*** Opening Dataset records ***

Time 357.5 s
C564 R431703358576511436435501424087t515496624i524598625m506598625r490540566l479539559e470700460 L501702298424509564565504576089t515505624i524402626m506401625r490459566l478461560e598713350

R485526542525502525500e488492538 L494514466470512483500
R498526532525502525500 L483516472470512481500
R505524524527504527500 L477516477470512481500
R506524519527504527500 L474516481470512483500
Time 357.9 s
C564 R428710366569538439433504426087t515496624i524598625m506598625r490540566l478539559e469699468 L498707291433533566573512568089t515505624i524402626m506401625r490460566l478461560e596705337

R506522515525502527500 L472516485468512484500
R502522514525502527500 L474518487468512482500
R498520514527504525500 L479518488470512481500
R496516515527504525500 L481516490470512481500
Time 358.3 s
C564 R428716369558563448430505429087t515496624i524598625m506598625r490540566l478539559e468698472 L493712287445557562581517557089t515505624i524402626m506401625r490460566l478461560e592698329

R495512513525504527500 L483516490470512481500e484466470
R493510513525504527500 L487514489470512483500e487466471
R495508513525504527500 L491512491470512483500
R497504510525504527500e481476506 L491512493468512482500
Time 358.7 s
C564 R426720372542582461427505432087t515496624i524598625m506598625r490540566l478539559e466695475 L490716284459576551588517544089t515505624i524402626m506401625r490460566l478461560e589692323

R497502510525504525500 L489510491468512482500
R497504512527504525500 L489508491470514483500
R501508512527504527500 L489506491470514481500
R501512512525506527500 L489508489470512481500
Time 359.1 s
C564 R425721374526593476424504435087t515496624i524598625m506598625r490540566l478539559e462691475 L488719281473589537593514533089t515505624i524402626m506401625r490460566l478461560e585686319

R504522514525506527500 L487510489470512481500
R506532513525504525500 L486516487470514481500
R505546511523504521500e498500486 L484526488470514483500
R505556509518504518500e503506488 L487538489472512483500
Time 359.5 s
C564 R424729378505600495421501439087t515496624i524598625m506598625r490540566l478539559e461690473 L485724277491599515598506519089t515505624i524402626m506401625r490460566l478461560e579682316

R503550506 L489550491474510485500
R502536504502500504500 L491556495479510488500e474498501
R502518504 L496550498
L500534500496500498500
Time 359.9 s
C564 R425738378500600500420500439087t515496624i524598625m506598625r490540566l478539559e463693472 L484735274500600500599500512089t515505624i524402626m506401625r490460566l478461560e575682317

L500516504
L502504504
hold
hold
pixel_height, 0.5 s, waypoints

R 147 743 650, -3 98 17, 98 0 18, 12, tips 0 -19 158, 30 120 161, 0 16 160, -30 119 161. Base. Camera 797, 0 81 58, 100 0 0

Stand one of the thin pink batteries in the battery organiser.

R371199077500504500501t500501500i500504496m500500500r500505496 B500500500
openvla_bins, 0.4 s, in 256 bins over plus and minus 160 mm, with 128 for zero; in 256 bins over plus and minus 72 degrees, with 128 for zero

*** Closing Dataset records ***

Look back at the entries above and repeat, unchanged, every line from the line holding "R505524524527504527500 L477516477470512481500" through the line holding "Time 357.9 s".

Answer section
R505524524527504527500 L477516477470512481500
R506524519527504527500 L474516481470512483500
Time 357.9 s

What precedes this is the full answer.